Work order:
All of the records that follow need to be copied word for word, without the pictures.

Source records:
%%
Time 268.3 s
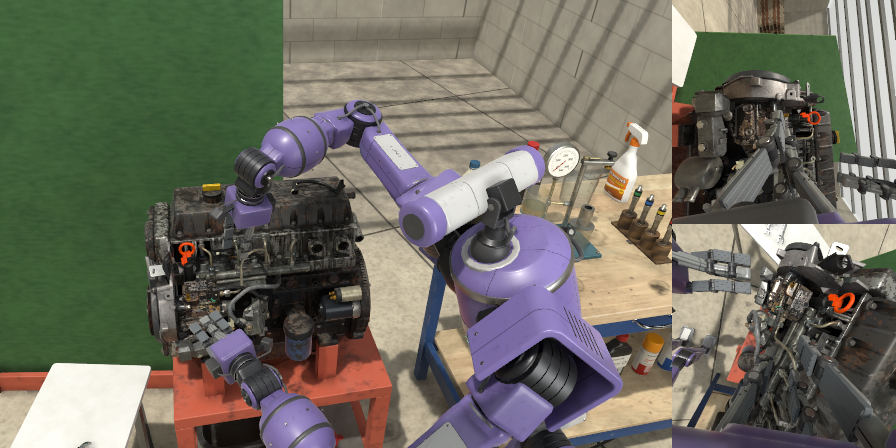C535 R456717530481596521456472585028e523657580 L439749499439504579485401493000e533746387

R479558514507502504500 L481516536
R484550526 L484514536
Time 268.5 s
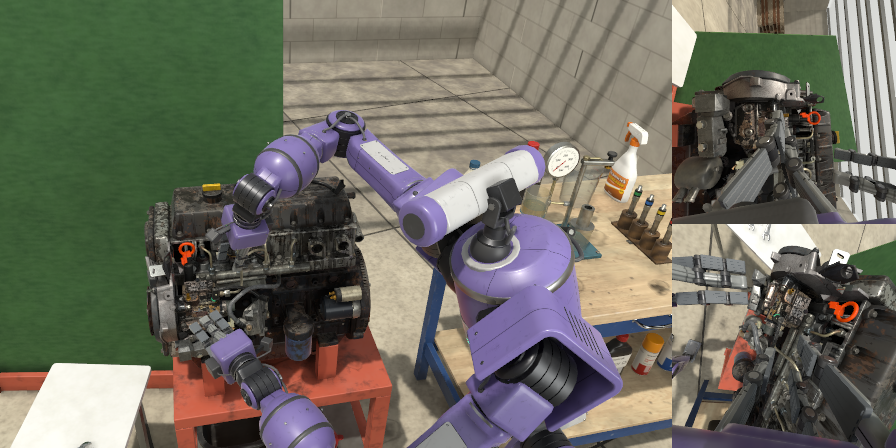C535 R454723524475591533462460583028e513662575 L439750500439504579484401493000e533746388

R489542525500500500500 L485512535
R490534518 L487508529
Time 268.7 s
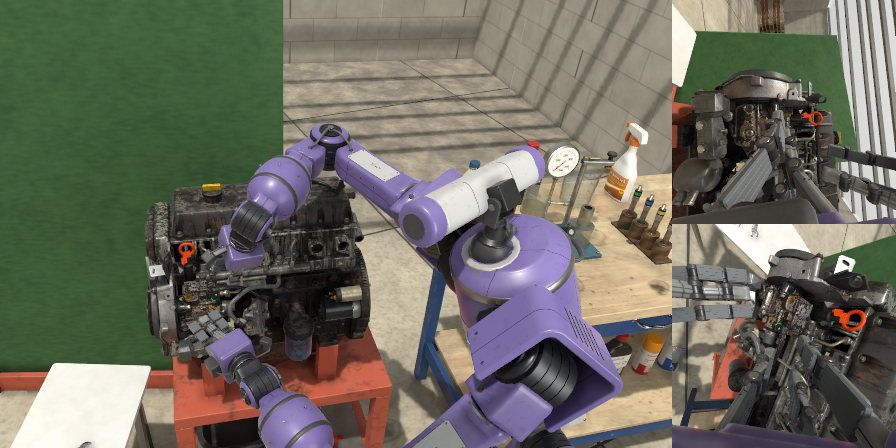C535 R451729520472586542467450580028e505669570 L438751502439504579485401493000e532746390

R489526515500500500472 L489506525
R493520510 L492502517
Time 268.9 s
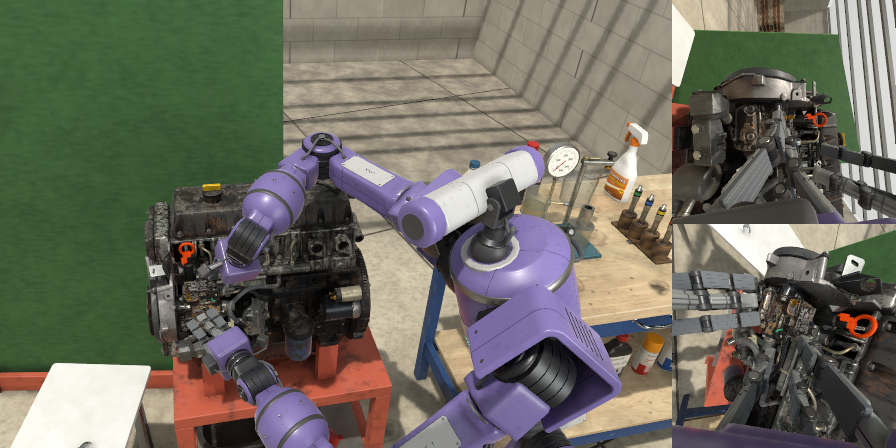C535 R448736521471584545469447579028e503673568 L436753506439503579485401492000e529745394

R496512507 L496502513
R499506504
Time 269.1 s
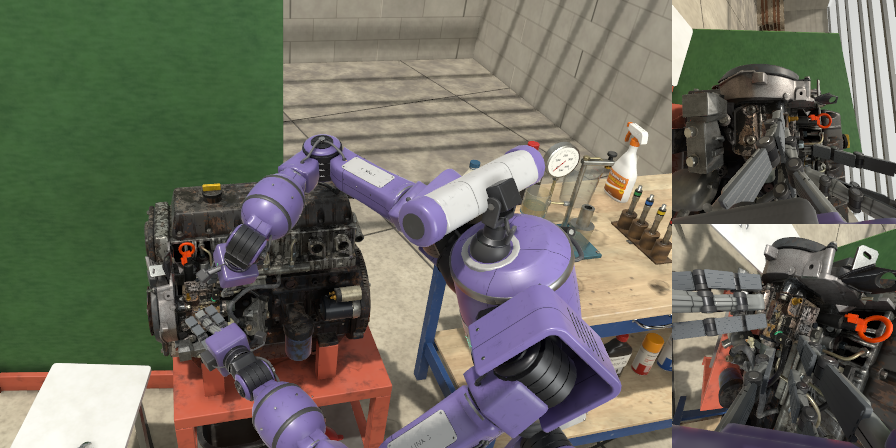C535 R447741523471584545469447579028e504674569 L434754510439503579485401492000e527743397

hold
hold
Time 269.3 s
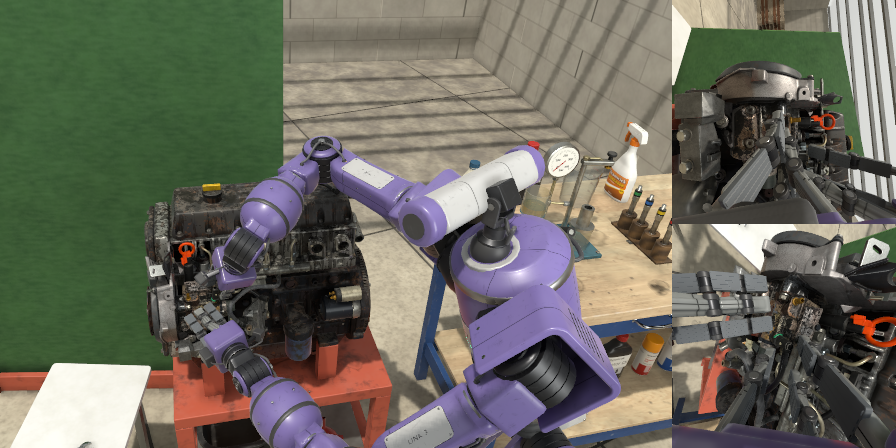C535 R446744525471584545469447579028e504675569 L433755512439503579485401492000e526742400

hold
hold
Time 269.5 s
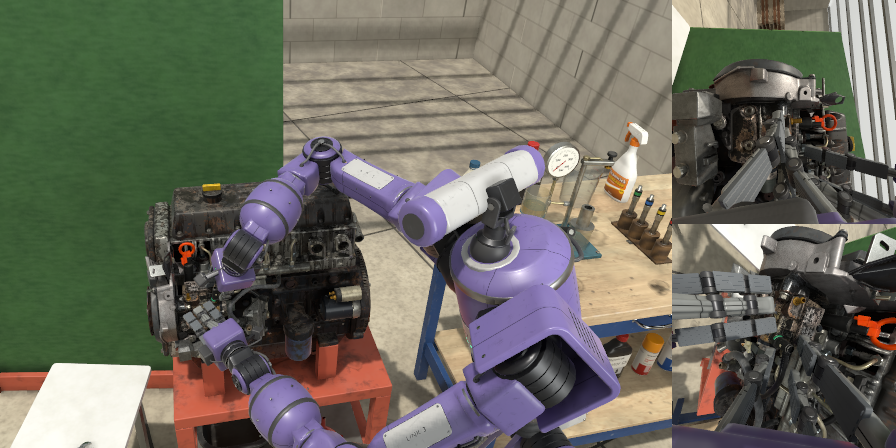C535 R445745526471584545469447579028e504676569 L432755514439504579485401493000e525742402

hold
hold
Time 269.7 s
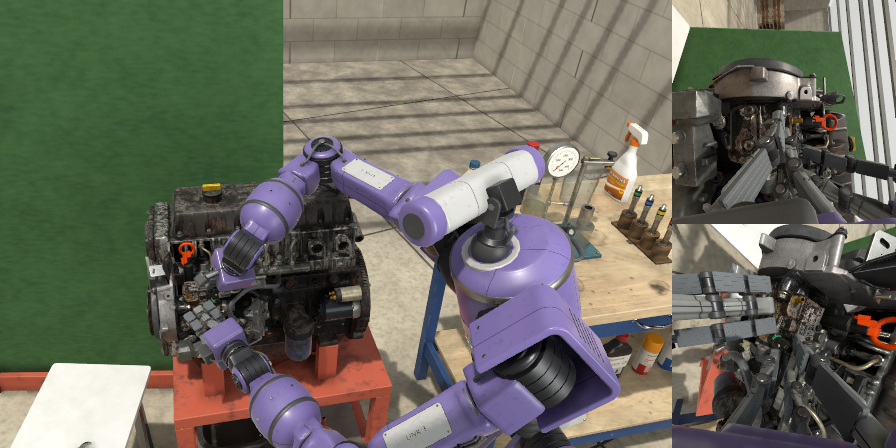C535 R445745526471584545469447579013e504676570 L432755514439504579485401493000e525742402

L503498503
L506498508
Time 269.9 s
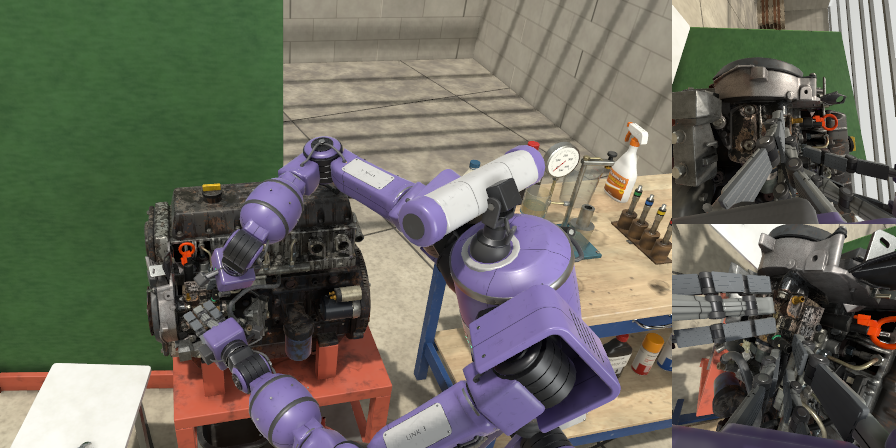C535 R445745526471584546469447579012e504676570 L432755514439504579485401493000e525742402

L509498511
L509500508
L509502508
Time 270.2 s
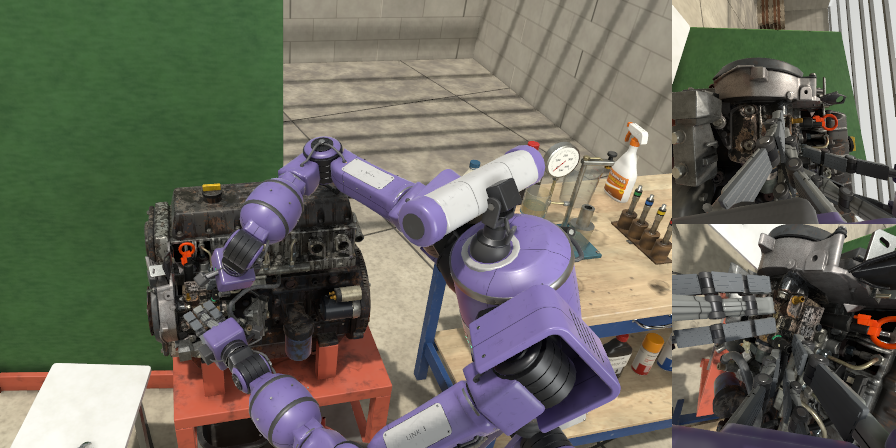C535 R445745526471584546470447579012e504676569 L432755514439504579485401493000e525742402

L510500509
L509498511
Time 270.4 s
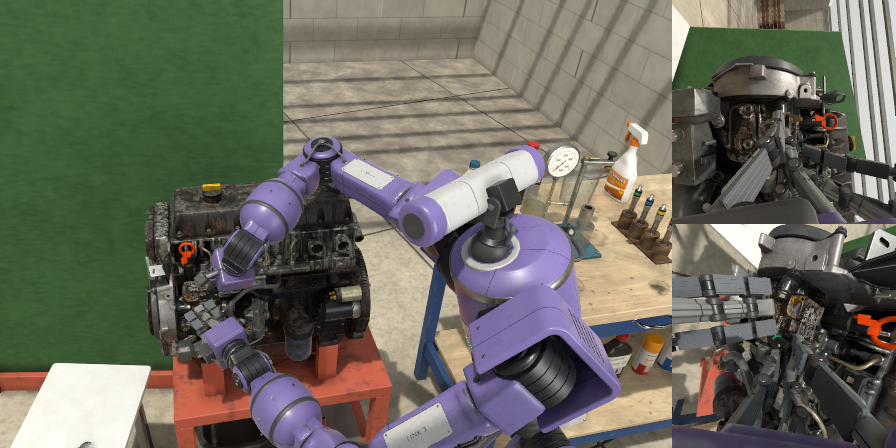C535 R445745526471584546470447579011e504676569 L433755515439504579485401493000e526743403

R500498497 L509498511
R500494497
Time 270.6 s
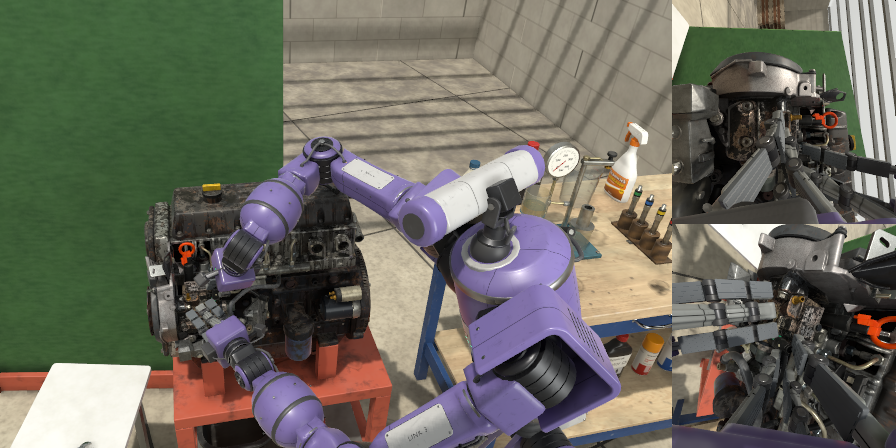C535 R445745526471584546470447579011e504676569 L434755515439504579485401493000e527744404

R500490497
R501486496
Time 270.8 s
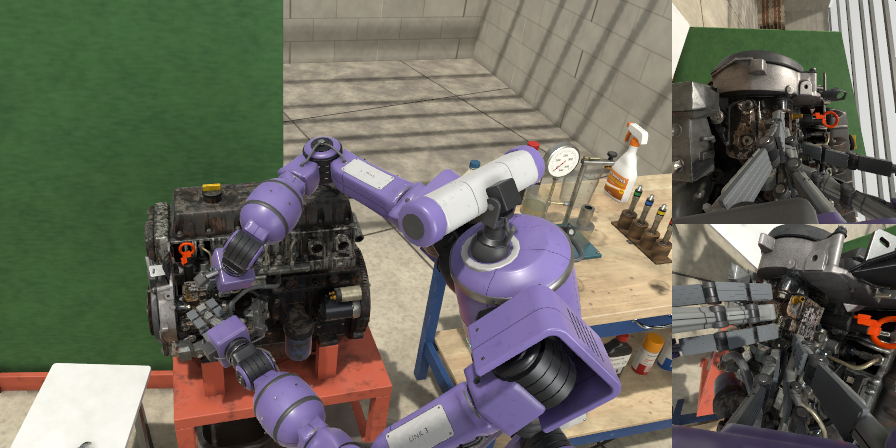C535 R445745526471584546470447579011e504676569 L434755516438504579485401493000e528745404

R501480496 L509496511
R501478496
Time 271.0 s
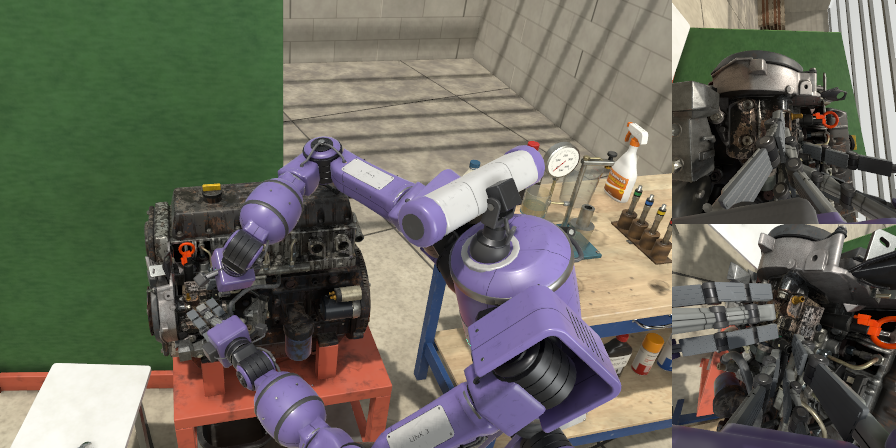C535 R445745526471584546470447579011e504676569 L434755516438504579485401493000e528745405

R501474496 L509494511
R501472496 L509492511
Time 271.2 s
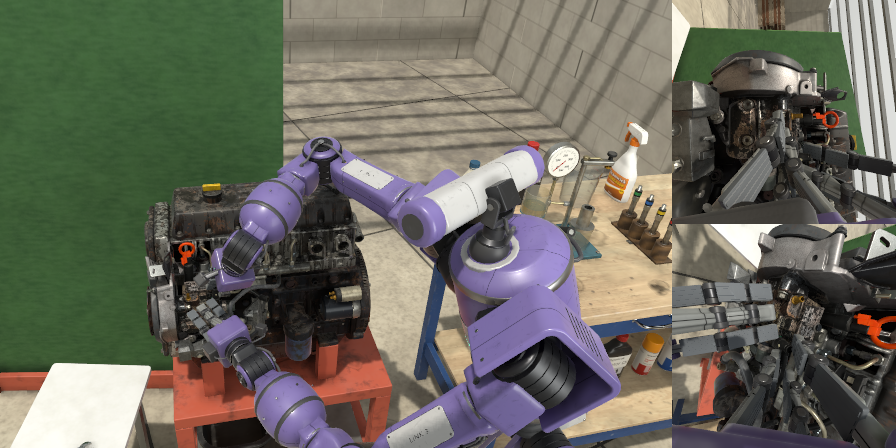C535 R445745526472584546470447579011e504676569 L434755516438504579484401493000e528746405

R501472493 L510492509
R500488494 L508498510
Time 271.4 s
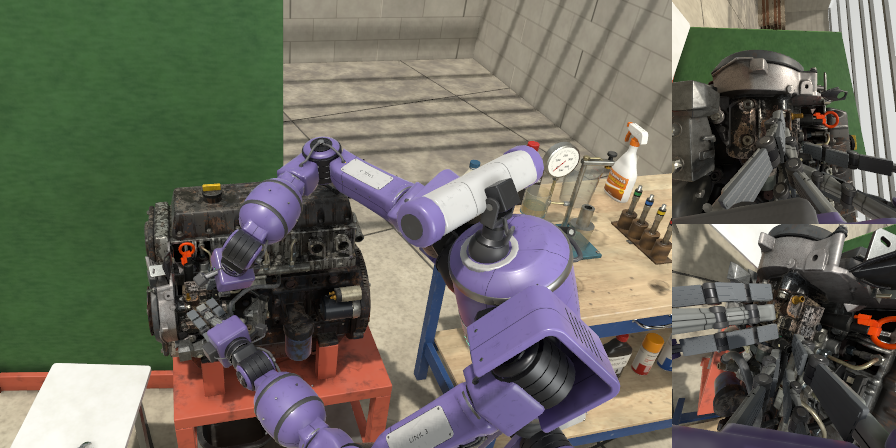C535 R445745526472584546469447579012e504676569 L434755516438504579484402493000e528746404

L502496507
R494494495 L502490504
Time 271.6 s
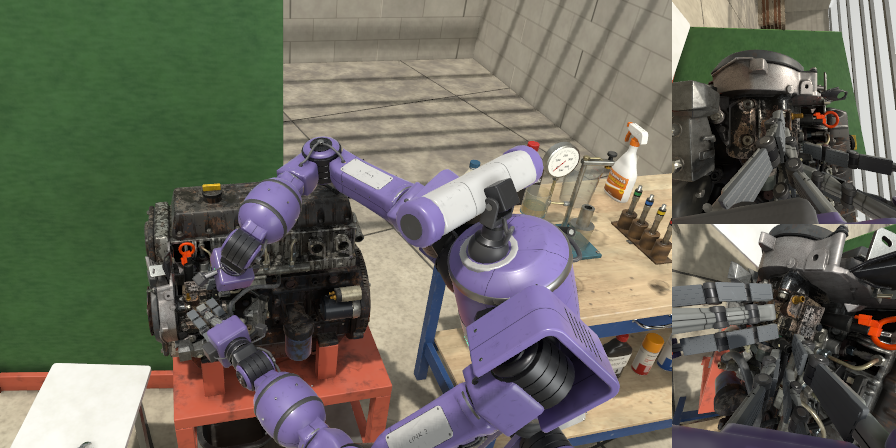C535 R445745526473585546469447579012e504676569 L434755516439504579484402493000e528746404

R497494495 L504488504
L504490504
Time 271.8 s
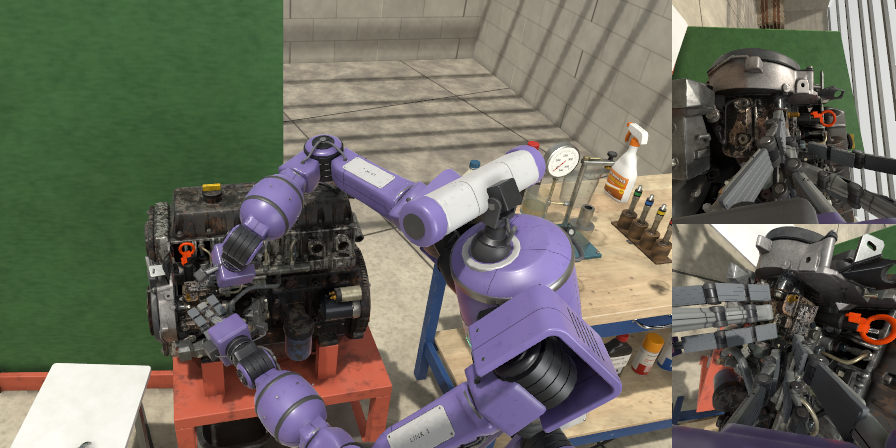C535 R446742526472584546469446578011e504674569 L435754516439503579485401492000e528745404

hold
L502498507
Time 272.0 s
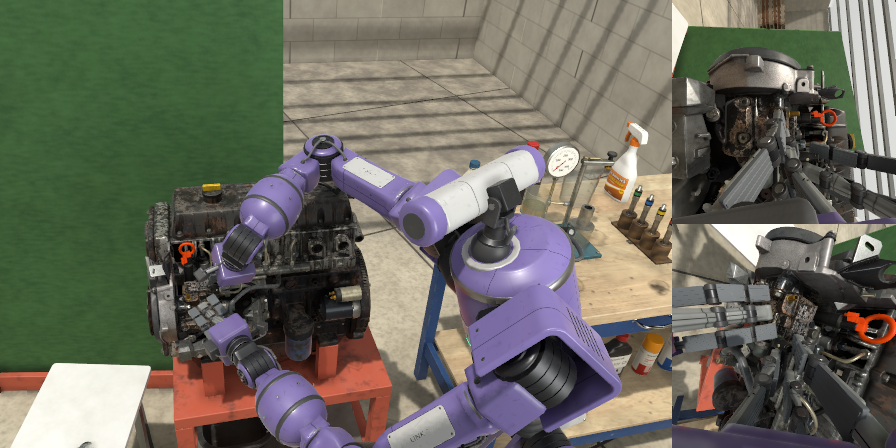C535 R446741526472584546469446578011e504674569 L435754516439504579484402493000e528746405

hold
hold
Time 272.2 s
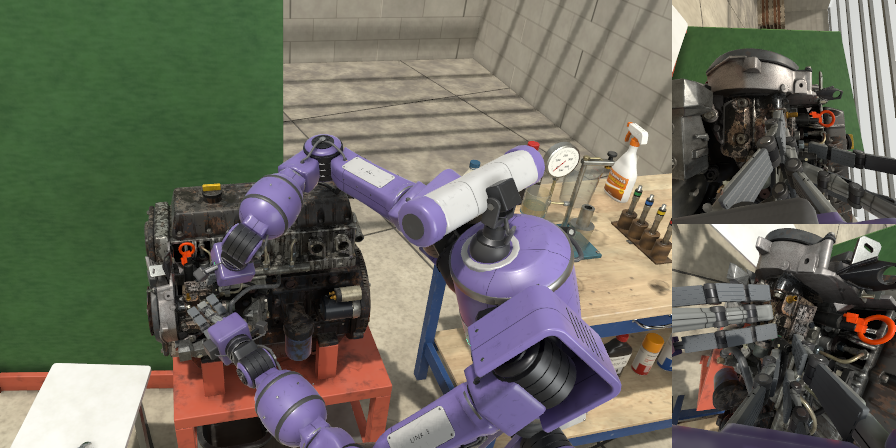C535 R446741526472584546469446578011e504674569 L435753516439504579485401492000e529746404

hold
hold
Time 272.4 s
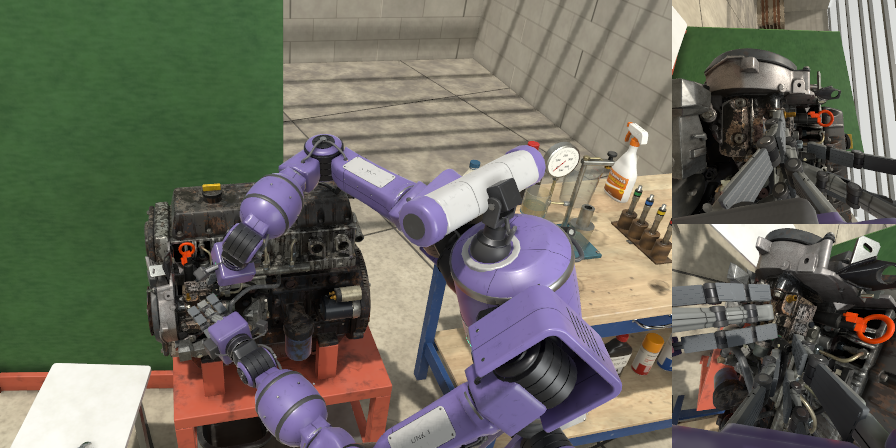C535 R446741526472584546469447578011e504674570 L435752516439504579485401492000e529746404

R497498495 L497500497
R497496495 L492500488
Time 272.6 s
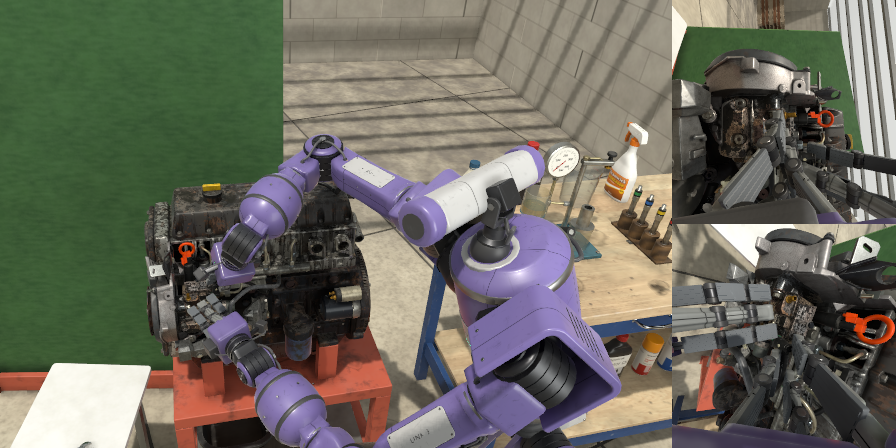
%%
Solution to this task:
Time 268.3 s
C535 R456717530481596521456472585028e523657580 L439749499439504579485401493000e533746387

R479558514507502504500 L481516536
R484550526 L484514536
Time 268.5 s
C535 R454723524475591533462460583028e513662575 L439750500439504579484401493000e533746388

R489542525500500500500 L485512535
R490534518 L487508529
Time 268.7 s
C535 R451729520472586542467450580028e505669570 L438751502439504579485401493000e532746390

R489526515500500500472 L489506525
R493520510 L492502517
Time 268.9 s
C535 R448736521471584545469447579028e503673568 L436753506439503579485401492000e529745394

R496512507 L496502513
R499506504
Time 269.1 s
C535 R447741523471584545469447579028e504674569 L434754510439503579485401492000e527743397

hold
hold
Time 269.3 s
C535 R446744525471584545469447579028e504675569 L433755512439503579485401492000e526742400

hold
hold
Time 269.5 s
C535 R445745526471584545469447579028e504676569 L432755514439504579485401493000e525742402

hold
hold
Time 269.7 s
C535 R445745526471584545469447579013e504676570 L432755514439504579485401493000e525742402

L503498503
L506498508
Time 269.9 s
C535 R445745526471584546469447579012e504676570 L432755514439504579485401493000e525742402

L509498511
L509500508
L509502508
Time 270.2 s
C535 R445745526471584546470447579012e504676569 L432755514439504579485401493000e525742402

L510500509
L509498511
Time 270.4 s
C535 R445745526471584546470447579011e504676569 L433755515439504579485401493000e526743403

R500498497 L509498511
R500494497
Time 270.6 s
C535 R445745526471584546470447579011e504676569 L434755515439504579485401493000e527744404

R500490497
R501486496
Time 270.8 s
C535 R445745526471584546470447579011e504676569 L434755516438504579485401493000e528745404

R501480496 L509496511
R501478496
Time 271.0 s
C535 R445745526471584546470447579011e504676569 L434755516438504579485401493000e528745405

R501474496 L509494511
R501472496 L509492511
Time 271.2 s
C535 R445745526472584546470447579011e504676569 L434755516438504579484401493000e528746405

R501472493 L510492509
R500488494 L508498510
Time 271.4 s
C535 R445745526472584546469447579012e504676569 L434755516438504579484402493000e528746404

L502496507
R494494495 L502490504
Time 271.6 s
C535 R445745526473585546469447579012e504676569 L434755516439504579484402493000e528746404

R497494495 L504488504
L504490504
Time 271.8 s
C535 R446742526472584546469446578011e504674569 L435754516439503579485401492000e528745404

hold
L502498507
Time 272.0 s
C535 R446741526472584546469446578011e504674569 L435754516439504579484402493000e528746405

hold
hold
Time 272.2 s
C535 R446741526472584546469446578011e504674569 L435753516439504579485401492000e529746404

hold
hold
Time 272.4 s
C535 R446741526472584546469447578011e504674570 L435752516439504579485401492000e529746404

R497498495 L497500497
R497496495 L492500488
Time 272.6 s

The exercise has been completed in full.